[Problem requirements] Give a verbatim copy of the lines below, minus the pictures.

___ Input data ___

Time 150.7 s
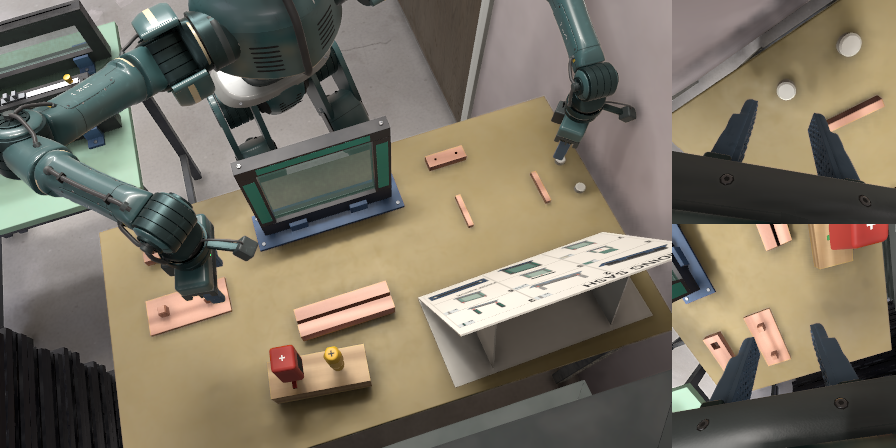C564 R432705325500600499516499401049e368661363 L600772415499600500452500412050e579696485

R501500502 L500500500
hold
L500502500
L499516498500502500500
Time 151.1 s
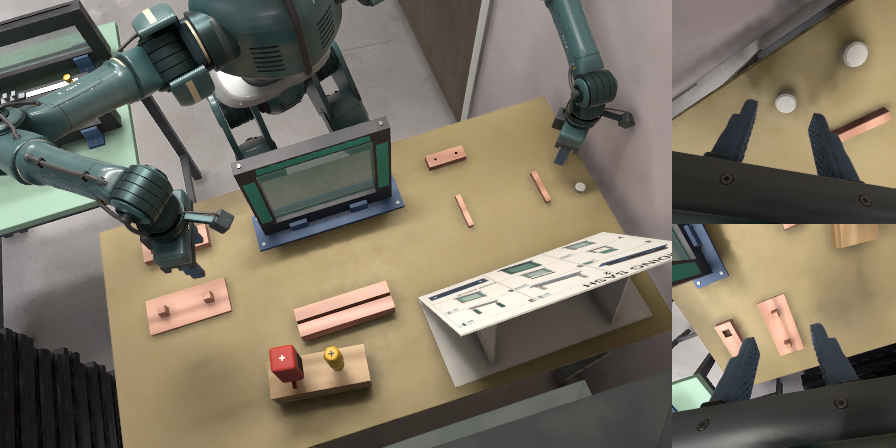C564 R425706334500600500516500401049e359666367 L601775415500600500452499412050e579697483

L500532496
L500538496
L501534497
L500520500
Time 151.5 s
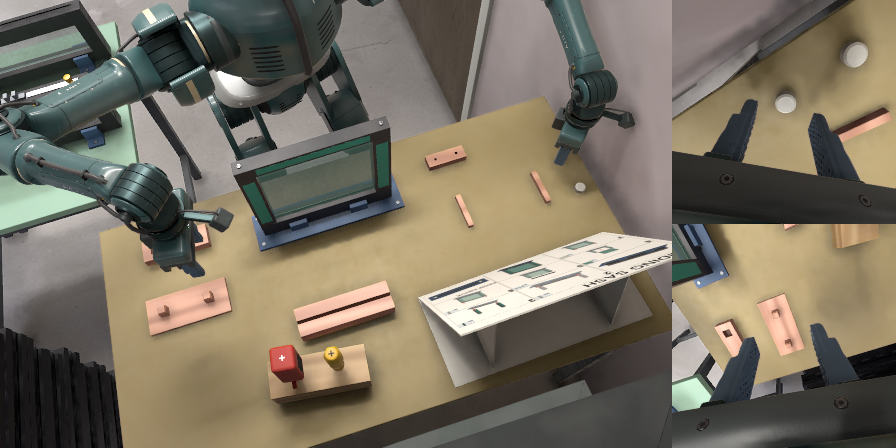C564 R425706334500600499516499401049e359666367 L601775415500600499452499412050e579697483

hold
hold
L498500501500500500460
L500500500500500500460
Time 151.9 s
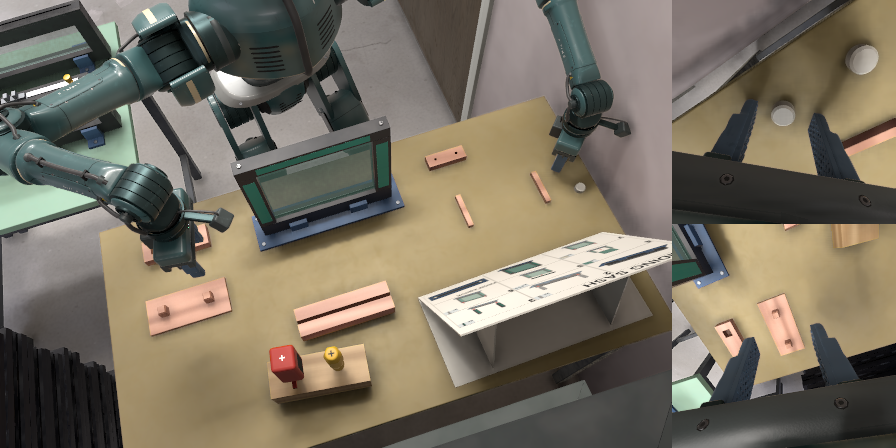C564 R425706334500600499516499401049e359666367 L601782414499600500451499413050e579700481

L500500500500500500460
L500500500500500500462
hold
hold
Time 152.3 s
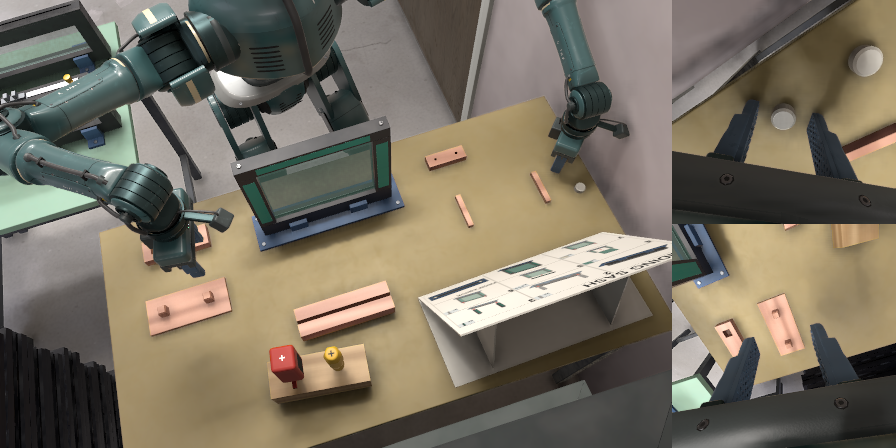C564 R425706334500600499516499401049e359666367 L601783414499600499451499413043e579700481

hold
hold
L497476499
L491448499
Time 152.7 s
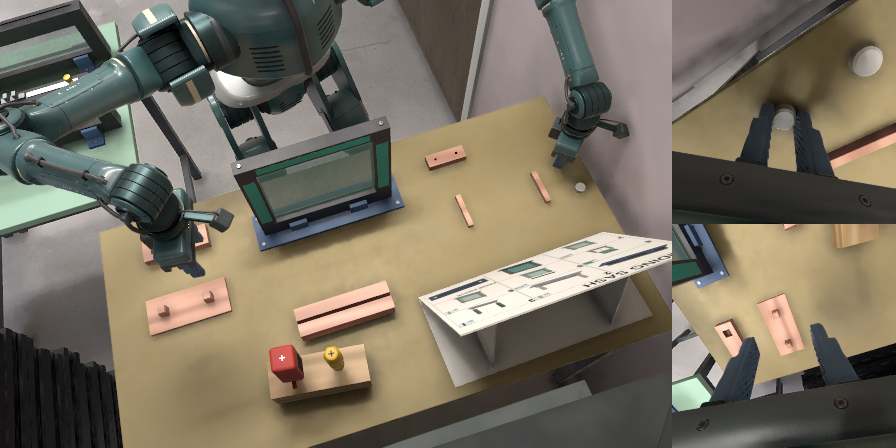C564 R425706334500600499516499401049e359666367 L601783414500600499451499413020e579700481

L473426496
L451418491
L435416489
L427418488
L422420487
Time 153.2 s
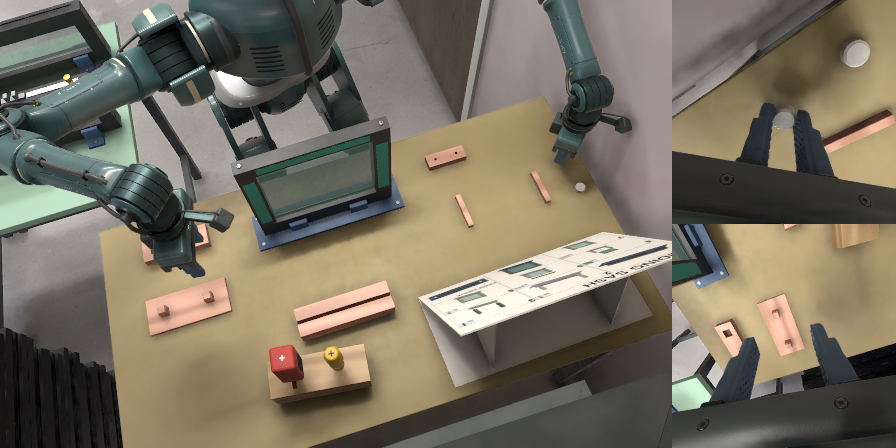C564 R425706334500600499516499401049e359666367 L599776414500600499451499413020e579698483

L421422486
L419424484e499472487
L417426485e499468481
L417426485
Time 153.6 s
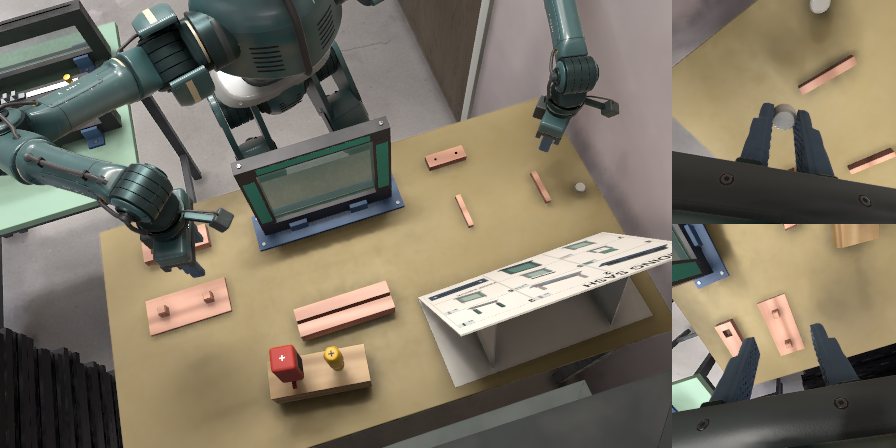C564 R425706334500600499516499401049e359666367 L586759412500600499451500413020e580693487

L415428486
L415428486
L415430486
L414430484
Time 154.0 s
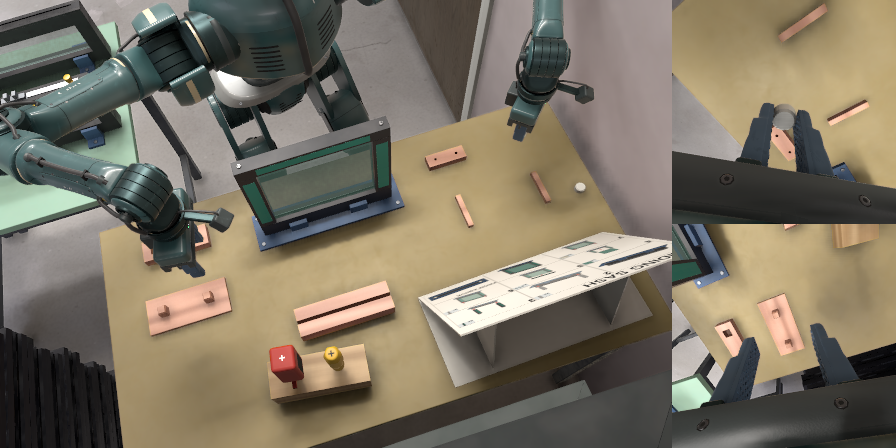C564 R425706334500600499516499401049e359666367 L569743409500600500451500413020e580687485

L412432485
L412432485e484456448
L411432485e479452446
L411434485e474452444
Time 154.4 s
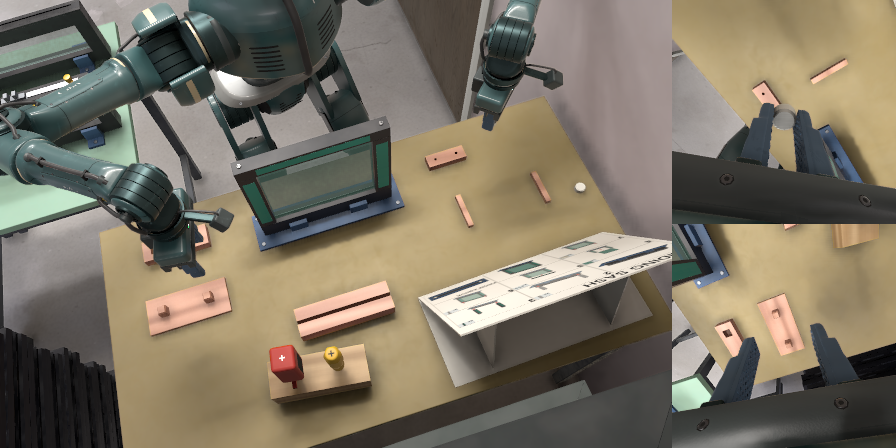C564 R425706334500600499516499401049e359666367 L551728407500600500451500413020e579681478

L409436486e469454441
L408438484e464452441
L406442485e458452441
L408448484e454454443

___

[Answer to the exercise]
Time 150.7 s
C564 R432705325500600499516499401049e368661363 L600772415499600500452500412050e579696485

R501500502 L500500500
hold
L500502500
L499516498500502500500
Time 151.1 s
C564 R425706334500600500516500401049e359666367 L601775415500600500452499412050e579697483

L500532496
L500538496
L501534497
L500520500
Time 151.5 s
C564 R425706334500600499516499401049e359666367 L601775415500600499452499412050e579697483

hold
hold
L498500501500500500460
L500500500500500500460
Time 151.9 s
C564 R425706334500600499516499401049e359666367 L601782414499600500451499413050e579700481

L500500500500500500460
L500500500500500500462
hold
hold
Time 152.3 s
C564 R425706334500600499516499401049e359666367 L601783414499600499451499413043e579700481

hold
hold
L497476499
L491448499
Time 152.7 s
C564 R425706334500600499516499401049e359666367 L601783414500600499451499413020e579700481

L473426496
L451418491
L435416489
L427418488
L422420487
Time 153.2 s
C564 R425706334500600499516499401049e359666367 L599776414500600499451499413020e579698483

L421422486
L419424484e499472487
L417426485e499468481
L417426485
Time 153.6 s
C564 R425706334500600499516499401049e359666367 L586759412500600499451500413020e580693487

L415428486
L415428486
L415430486
L414430484
Time 154.0 s
C564 R425706334500600499516499401049e359666367 L569743409500600500451500413020e580687485

L412432485
L412432485e484456448
L411432485e479452446
L411434485e474452444
Time 154.4 s
C564 R425706334500600499516499401049e359666367 L551728407500600500451500413020e579681478

L409436486e469454441
L408438484e464452441
L406442485e458452441
L408448484e454454443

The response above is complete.